Arnold was always up for an adventure. As a teenager, he learned to fly airplanes and race stock cars along with his dad and brothers. While attending BYU he began wrestling and later started and coached the Springville High School wrestling team. He liked to stay busy. Hiking, fishing, horseback riding, skiing, traveling, farming, and reading were just a few of his diverse interests. Arnold and Joyce loved the outdoors. They rarely missed their yearly trip to Yellowstone. Family camping trips were a favorite pastime, and “Ghost Riders in the Sky” sung by Arnold became a legendary campfire song. He taught his family to work and play hard and instilled his love of adventure in his children. Arnold would often say while referring to his family, “I’m the richest man on earth…”

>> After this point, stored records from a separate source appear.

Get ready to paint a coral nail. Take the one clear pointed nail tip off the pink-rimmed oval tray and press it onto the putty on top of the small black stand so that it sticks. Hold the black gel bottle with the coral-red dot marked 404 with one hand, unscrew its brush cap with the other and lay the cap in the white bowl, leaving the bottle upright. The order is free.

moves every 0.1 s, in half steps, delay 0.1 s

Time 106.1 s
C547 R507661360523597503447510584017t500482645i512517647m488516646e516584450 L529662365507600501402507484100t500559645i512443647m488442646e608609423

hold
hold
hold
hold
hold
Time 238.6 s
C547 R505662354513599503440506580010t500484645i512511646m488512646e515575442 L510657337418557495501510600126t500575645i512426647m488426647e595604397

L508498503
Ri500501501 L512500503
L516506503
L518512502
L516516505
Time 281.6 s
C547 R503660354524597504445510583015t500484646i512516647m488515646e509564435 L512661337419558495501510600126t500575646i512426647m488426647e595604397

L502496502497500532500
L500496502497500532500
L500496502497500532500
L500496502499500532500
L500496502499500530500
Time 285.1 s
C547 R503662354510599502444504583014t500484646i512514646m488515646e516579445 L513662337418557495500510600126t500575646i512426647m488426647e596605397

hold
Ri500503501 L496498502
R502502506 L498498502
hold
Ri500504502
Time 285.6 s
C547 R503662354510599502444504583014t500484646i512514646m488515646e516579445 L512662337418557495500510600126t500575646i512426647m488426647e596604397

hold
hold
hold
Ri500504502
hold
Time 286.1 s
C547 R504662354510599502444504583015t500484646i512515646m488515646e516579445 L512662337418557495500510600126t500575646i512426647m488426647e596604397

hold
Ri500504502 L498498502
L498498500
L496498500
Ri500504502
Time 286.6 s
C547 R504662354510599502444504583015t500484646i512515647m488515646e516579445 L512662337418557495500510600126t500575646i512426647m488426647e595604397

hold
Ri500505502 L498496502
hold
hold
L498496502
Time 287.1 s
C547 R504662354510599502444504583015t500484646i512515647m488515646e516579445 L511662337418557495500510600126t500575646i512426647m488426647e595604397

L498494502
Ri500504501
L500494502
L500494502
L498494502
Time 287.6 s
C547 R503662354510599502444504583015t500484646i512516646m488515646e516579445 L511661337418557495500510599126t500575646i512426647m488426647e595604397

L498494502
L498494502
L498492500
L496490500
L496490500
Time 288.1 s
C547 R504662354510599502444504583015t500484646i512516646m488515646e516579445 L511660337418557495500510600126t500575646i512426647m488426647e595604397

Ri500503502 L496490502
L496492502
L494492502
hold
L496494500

Arnold is survived by his wife, Joyce, and his ten children: Dennis (Pam) Wilson of Sandy, Utah; Sharon (Randy) Hansen of Lindon, Utah; Diana (Brian) Eastman of Mapleton, Utah; Kerry (Linda) Wilson of Payson, Utah; Craig (Susan) Wilson, currently serving a mission in Anaheim, California; Christine (Eric) Weight of Salem, Utah; Kendall Wilson of Mapleton, Utah; Mark (Renae) Wilson of Elkridge, Utah; Annette (Rick) Darling of Lake Point, Utah; Michael (Susan) Wilson of Salem, Utah; 60 grandchildren; 133+ great-grandchildren; and 2 great-great grandchildren. He is also survived by his brother Keith (Leslie) Wilson, Hurricane, Utah and preceded in death by his parents Robert L. & Luella Wilson, siblings Wilbur Wilson, Arlea Nimer Tolboe, and Gene Wilson, as well as 3 grandchildren.

Funeral services will be held Thursday, October 12, 2023, at 11:00 am at the Mapleton White Church at 31 West Maple Street, Mapleton, Utah. A viewing for friends and family will be held Wednesday evening from 6:00 – 8:00 pm at Wheeler Mortuary located at 211 East 200 South in Springville, and on Thursday just prior to the service from 9:30 to 10:30 am at the church. Burial will be in the Springville Evergreen Cemetery.